For a binary number with N bits, you can represent 2^N values. Easy example: There are 2^8 = 256 possible values that can be represented by an 8-bit value. You can go the other way, too, and ask “how many bits do I need to represent a given value?” by using some math.
2^N = 256
Log2(2^N) = Log2(256)
N = Log2(256) = Log(256)/Log(2) = 8
And you can use this to figure out how many bits you need to represent an arbitrary number: N = Log2(1000) = Log(1000)/Log(2) = 9.966. That makes intuitive sense because a 10-bit number has 1024 values.
To get to the theoretical limit you’re asking about we do the same thing. For an arbitrary number x, how many trits do we need to represent it in trinary and how many bits N do we need to represent it in binary? What is the ratio of trits to bits?
x = 3^M and x = 2^N
Log3(x) = M
Log(x) / Log(3) = M
Log2(x) = N
Log(x) / Log(2) = N
And then we can just take that ratio N/M to figure out how many bits N we need to represent M trits:
R = N/M = Log(x)/Log(2) x Log(3)/Log(x) = Log(3)/Log(2)
3^N <= 2^M
log(3^N) <= log(2^M)
N*log(3) <= M*log(2)
log(3)/log(2) <= M/N
where M/N is the bits per ternary digit.So, for powers of two, it's obviously log_2(N).

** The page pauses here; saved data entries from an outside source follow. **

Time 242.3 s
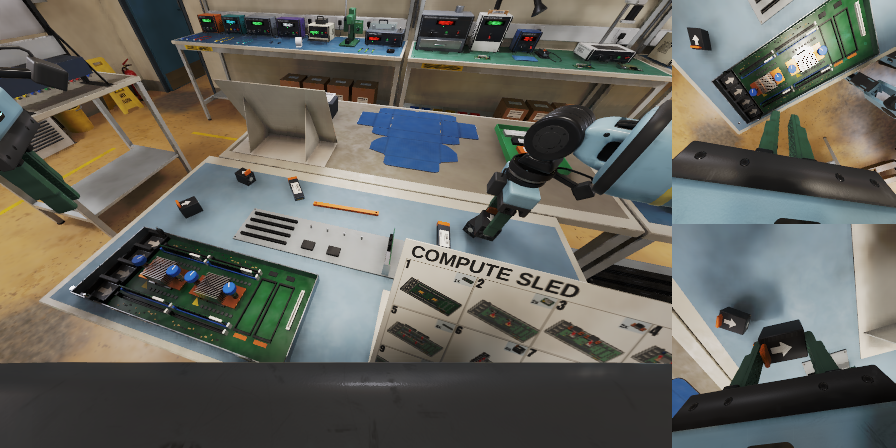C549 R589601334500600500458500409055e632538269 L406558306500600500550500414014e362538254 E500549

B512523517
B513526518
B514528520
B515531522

Now we just extrapolate. For three things, on average, you need to ask log_2(3) questions. Sometimes you ask just one, sometimes you must ask two (depending on where you split the group). Either way, the formula is the same.
log(3)/log(2) is just a way of writing log_2(3) (since the value of log3/log2 is the same regardless of which base the log is in).

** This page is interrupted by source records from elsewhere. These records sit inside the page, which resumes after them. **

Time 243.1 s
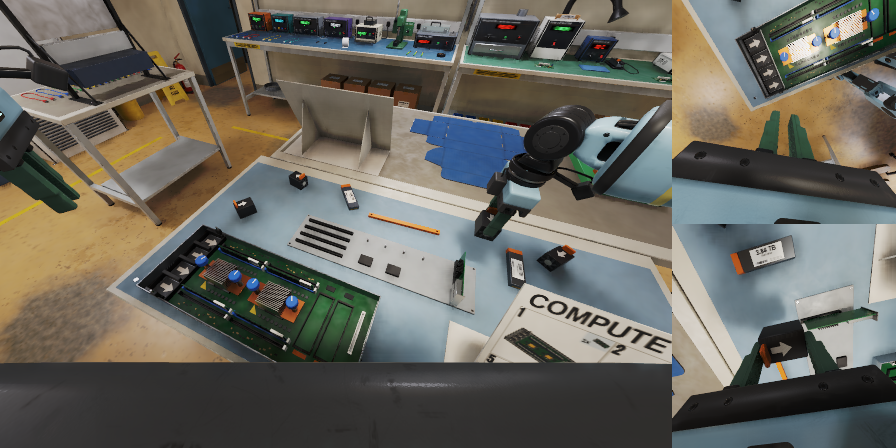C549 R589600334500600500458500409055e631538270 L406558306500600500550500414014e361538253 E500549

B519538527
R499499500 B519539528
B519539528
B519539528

Note that two isn't special. It's only because we've limited ourselves to 'how many yes/no/questions'. If you wanted to know how many multiple choice questions of 3 responses would you need to exactly determine which object of a set of 4, the answer is log_3(4).
[1] You can think of any byte, word, double word, quad word as simply a path in a binary tree of all numbers in the range 0..2^N-1 (where N is bit width). The path uniquely identifies the number.
lim_(n→∞) bits_needed(3ⁿ) / n
= lim_(n→∞) ⌈log2(3ⁿ)⌉ / n
= lim_(n→∞) ⌈n log2(3)⌉ / n
= log2(3)
= log(3) / log(2)
where bits_needed(m) is the minimum number of bits needed to encode m distinct values.For fun, consider how much space a base 10 number takes in binary. It takes about 4 bits with slack. Specifically, about 3.32 bits. Which is log(10)/log(2).